Whenever you want to set up a virtualenv inside a project directory you run:

virtualenv --no-site-packages venv  

The environment is created inside the venv directory. To activate the environment type source venv/bin/activate and to deactivate type deactivate.

Having to source the virtual environment can get annoying really quickly, so I also use a tool called autoenv, which does this automatically. Install autoenv:

brew install autoenv  
echo 'source /usr/local/opt/autoenv/activate.sh' >> ~/.bash_profile  

autoenv requires a .env file in the project directory. I create one using this example:

BASE_PATH=`dirname "${BASH_SOURCE}"`  
PWD=`pwd`

if [[ "${BASE_PATH}" == "${PWD}" ]]  
then  
    if [[ -e venv/bin/activate ]]
    then
        source venv/bin/activate
    fi
fi  

Install packages

To install packages for the virtual environment just run pip install <package>. Make sure the virtual environment is activated before running any pip commands. For an OpenCV project you'll need to install numpy. I would also recommend installing pytest to run tests.

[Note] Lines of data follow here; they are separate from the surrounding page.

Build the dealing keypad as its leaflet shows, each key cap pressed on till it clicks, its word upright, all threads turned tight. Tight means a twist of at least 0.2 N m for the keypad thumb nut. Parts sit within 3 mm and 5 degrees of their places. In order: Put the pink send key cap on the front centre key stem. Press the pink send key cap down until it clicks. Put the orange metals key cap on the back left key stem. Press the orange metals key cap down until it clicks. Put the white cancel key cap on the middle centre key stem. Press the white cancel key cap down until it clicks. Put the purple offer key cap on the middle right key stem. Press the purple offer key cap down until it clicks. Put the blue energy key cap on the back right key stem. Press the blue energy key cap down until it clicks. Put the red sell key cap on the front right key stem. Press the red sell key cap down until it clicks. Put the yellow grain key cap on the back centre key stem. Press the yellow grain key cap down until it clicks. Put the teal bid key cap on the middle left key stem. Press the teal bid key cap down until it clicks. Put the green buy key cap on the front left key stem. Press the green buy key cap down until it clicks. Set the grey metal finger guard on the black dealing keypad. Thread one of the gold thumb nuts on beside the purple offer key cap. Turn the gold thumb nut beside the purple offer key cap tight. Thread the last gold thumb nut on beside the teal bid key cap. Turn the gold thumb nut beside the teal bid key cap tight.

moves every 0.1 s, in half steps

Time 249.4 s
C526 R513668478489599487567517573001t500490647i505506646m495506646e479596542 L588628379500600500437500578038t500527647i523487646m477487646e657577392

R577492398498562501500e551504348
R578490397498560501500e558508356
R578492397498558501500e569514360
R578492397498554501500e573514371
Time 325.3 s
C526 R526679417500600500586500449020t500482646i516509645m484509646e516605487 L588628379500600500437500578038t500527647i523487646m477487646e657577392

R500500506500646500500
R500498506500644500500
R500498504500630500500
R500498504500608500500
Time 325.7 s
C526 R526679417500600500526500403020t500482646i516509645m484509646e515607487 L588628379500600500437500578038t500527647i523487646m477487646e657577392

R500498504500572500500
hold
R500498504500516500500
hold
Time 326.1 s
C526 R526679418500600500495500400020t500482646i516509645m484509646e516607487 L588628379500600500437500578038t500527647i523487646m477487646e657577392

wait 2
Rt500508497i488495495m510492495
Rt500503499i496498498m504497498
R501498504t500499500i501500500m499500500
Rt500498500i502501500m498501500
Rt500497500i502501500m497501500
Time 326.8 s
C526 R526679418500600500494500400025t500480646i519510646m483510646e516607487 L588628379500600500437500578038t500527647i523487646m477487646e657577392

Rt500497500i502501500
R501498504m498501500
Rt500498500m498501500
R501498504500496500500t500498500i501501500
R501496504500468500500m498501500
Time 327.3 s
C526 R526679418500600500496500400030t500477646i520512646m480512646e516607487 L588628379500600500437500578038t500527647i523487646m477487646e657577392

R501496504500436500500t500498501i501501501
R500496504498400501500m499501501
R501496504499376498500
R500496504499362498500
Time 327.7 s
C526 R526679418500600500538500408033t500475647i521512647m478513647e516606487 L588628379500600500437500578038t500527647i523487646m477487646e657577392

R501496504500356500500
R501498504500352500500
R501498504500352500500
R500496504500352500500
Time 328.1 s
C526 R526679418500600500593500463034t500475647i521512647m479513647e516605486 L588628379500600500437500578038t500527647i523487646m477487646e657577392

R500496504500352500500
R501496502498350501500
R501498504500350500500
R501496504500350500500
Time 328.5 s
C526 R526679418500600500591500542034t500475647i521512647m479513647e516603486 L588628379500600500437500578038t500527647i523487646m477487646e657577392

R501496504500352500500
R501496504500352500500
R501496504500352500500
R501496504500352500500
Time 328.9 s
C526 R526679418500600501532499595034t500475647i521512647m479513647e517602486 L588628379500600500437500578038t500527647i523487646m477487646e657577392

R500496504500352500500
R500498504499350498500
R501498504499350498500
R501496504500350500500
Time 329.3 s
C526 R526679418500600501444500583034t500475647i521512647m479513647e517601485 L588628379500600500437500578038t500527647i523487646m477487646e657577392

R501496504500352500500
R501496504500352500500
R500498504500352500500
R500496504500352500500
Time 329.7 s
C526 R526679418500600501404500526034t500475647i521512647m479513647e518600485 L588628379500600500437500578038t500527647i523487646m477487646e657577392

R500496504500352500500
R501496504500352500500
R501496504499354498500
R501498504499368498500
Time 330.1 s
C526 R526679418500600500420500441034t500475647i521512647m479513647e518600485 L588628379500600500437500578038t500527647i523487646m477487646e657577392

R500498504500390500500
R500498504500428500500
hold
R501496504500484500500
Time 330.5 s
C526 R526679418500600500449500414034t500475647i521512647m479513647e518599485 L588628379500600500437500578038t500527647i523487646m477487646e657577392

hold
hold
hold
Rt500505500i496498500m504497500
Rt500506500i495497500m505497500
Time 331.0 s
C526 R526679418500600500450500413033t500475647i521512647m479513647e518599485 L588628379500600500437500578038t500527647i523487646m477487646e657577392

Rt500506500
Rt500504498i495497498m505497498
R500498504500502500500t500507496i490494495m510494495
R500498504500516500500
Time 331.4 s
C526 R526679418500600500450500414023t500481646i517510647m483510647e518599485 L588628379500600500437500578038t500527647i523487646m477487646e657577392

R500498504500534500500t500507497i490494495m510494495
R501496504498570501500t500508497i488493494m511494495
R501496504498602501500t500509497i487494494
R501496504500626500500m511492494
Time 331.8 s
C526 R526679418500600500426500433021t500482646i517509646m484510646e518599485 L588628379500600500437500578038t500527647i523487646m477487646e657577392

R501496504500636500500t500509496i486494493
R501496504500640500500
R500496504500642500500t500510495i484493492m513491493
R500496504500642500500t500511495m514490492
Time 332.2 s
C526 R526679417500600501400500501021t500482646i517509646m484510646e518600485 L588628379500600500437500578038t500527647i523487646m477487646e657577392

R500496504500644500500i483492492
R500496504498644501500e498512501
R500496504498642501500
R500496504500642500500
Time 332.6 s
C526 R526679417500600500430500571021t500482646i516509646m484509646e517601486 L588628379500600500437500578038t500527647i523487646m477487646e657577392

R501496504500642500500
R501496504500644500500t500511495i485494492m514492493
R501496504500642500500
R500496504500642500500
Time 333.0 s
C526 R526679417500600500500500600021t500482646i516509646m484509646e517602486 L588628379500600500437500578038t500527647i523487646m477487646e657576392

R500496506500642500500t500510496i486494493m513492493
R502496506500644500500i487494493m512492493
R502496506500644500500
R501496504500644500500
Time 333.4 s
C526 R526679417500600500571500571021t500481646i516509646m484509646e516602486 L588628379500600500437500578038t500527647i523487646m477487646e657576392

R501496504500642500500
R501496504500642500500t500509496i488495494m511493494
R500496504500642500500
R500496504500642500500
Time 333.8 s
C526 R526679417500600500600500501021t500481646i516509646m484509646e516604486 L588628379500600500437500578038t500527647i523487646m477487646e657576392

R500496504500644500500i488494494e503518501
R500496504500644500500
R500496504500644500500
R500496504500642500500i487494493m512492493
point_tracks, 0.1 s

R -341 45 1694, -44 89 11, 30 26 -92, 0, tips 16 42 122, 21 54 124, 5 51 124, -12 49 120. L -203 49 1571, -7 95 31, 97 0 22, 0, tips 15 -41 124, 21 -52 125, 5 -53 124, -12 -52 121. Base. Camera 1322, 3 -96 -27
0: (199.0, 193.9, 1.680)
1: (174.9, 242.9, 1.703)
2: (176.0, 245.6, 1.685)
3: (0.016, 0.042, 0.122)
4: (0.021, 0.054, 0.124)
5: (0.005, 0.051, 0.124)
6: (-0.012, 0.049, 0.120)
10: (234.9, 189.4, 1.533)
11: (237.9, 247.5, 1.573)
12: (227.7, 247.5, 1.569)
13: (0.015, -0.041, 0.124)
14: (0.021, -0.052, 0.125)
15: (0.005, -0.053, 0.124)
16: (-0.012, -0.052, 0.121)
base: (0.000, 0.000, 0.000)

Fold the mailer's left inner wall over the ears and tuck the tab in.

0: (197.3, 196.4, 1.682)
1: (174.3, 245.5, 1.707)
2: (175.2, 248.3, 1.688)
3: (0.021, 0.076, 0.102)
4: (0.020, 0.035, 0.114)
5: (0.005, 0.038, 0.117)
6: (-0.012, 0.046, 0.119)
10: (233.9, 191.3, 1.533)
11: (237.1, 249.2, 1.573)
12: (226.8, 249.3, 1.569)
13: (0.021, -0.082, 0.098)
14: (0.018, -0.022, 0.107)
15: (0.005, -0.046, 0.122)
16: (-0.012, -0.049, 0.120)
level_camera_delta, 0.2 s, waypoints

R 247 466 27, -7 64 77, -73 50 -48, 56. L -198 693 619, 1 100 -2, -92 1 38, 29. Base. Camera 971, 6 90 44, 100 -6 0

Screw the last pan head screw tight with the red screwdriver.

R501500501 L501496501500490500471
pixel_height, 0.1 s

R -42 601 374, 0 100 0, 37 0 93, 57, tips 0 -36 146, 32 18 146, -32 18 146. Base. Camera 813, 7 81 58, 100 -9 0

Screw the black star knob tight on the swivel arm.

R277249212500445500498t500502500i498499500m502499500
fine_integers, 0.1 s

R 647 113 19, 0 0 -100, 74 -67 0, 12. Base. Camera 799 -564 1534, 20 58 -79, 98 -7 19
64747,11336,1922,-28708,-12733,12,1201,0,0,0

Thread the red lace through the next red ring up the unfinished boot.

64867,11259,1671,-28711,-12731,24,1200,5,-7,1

To use OpenCV in a virtual environment you also need to copy OpenCV site-package files to the virtualenv site-package directory. You should be able to do this with:

cp /usr/local/lib/python2.7/site-packages/cv* ./venv/lib/python2.7/site-packages  

If this doesn't work you can find the location of the OpenCV files like this:

import cv2  
print cv2.__file__  

After you've finished installing packages you should generate a requirements file that lists the project's dependencies. In the project directory type:

pip freeze > requirements.txt  

Now whenever you set up this application on another system you only need to run this command to install all project dependencies:

pip install -r requirements.txt  

Project skeleton

I follow this guide to structure my project directory. There's a directory for all application files. There's a directory for test files. You also want a setup.py and README.md file.

If you're using git (which I highly recommend) you should have a .gitignore file. I use this one and to the end I add:

# virtualenv
venv/  
.env

Create a new project

Up to this point you've installed Python, OpenCV and virtualenv. You've learned how to create a virtual environment, install packages and structure a project directory. To summarize, this is how I set up a new OpenCV project, assuming I have all the requirements installed:

mkdir new_project  
cd new_project  
mkdir project_name test  
touch setup.py README.md project_name/__init__.py test/__init__.py  
touch .gitignore  

Then I copy the previous example into .gitignore. The project directory is set up, so now set up virtualenv.

virtualenv --no-site-packages venv  
touch .env  

I copy the example into .env. Now you can install packages.

source venv/bin/activate  
pip install numpy  
pip install pytest  
cp /usr/local/lib/python2.7/site-packages/cv* ./venv/lib/python2.7/site-packages  
pip freeze > requirements.txt  

Next commit the project to git and now you're ready to start coding your OpenCV project! This project should also be easily portable to other systems.